Because Sometimes You Just Need an Escapist Mystery Novel

[If you’re here for the issues/addresses write-ups for postcarding, just scroll down. They’re right below.]

One of my favorite summer pleasures is reading mystery novels. I confess to a weakness for particular tropes: famous writers as detectives, historical novels with narrators who both reflect and question the times in which they live, unreliable narrators, female detectives, and anything involving epidemic disease, particularly plague. In the last week or so, I’ve read a quartet of mysteries that I can comfortably recommend to readers with similar interests.

Light in the Shadows by Linda Lafferty and Andy Stone, Lake Union Publishing, published 1 June, 2019, http://freshfiction.com/book.php?id=97351

Light in Shadows moves between two timelines: one during the life of bad-boy painter Michelangelo Merisi da Caravaggio, whose career crossed from the late 1500s to the early 1600s; the other set in the present day and featuring an unlikely trio of characters—an art history student, a gay son from a mafia family, and a retired professor taking classes in Italy while mourning his wife’s death—trying to solve the murder of a priest who may, or may not, have discovered an unknown Caravaggio painting. Caravaggio comes across as a fascinating, but not very pleasant man, which concurs with the little I know about his life. These chapters are action-packed, but the real heart of the novel lies in the trio of amateur detectives negotiating very difficult relationships with themselves and with one another. Discovering whether the painting is a Caravaggio becomes much less important than seeing how the connections among these three develop.

Season of Darkness by Cora Harrison, Severn House, publishing date 1 July, 2019, http://severnhouse.com/book/Season+of+Darkness/8967

Season of Darkness features Charles Dickens and Wilkie Collins as the sleuthing team, aided—or not—by housemaid Sesina, who was friends with the murder victim at the heart of the story. Dickens and Collins are an effective pair, the one much more self-assured than the other, which gives them an interesting mix of dissimilar strengths. The author sets enough false trails to keep readers guessing until the fast-paced ending. The depiction of the class divides in English society at the time, particularly the rather condescending “generosity” of some in the upper classes gives readers something to mull over after the mystery is solved.

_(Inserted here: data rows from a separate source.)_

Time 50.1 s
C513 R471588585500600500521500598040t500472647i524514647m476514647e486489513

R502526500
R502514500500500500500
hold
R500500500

Black Death by M.J. Trow, Severn House, publishing date 1 July, 2019, http://severnhouse.com/book/Black+Death/8973

In Black Death our sleuth is Christopher Marlowe, playwright and intelligencer. Robert Greene, a competitor and enemy since their college days, has died after penning a letter to Marlowe claiming he is being murdered and asking Marlowe to bring the killer to justice. From here, the plot grows increasingly complex, with two other possible murders, an epidemic of plague, a subplot set in Bedlam, and both an unscrupulous plague doctor with apprentices and the great alchemist John Dee. Shakespeare—a not particularly bright, not particularly gifted Shakespeare—provides moments of comedy within the action. And, oh yes, there’s a bear. If you have any interest in Tudor history or drama you’ll be delighted with this read that pulls in many of the eras key characters and concerns.

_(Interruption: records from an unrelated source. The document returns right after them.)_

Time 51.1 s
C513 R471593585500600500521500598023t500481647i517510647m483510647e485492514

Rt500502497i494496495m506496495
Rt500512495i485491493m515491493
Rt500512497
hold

The Leaden Heart by Chris Nickson, Severn House, publishing date 1 July, 2019, http://severnhouse.com/book/The+Leaden+Heart/8968

I’ve been reading the Tom Harper series, set in late 19th Century Leeds, since its inception, and it continues to reward. In The Leaden Heart, Harper is now a Detective Superintendent; Leeds remains a grimy, industrial city with a significant wealth gap. When the brother of a former colleague commits suicide, Harper finds that a new kind of crime, involving complex financial dealings, is stretching the skills of his station house. Meanwhile, Harper’s wife Annabelle continues to serve as a poor law commissioner, simultaneously struggling against the mistreatment of the city’s poorest residents while battling with the misogyny of the other commissioners, all of whom are men determined to reject any idea proposed by a woman.